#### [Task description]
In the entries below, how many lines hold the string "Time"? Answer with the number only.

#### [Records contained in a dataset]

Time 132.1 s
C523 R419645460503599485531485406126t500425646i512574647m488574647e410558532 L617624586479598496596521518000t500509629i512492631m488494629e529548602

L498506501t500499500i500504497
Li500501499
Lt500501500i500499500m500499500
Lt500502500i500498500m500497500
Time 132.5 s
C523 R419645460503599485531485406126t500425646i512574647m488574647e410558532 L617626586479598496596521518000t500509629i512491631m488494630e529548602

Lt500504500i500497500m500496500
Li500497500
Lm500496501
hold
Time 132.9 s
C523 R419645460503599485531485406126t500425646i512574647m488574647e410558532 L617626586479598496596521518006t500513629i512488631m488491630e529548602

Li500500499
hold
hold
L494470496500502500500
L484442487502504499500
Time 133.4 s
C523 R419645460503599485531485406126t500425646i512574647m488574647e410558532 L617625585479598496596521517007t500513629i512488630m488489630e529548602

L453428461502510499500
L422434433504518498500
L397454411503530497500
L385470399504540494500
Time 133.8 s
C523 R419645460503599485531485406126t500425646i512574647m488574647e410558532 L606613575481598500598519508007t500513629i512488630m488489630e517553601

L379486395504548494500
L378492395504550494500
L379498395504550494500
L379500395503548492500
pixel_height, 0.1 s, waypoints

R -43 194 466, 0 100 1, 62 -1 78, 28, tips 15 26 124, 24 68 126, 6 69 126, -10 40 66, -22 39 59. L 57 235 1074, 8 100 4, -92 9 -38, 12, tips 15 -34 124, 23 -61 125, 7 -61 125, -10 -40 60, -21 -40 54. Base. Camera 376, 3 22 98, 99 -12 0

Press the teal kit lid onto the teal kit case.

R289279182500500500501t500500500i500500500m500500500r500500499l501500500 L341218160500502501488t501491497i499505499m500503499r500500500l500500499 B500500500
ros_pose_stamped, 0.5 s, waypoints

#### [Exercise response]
5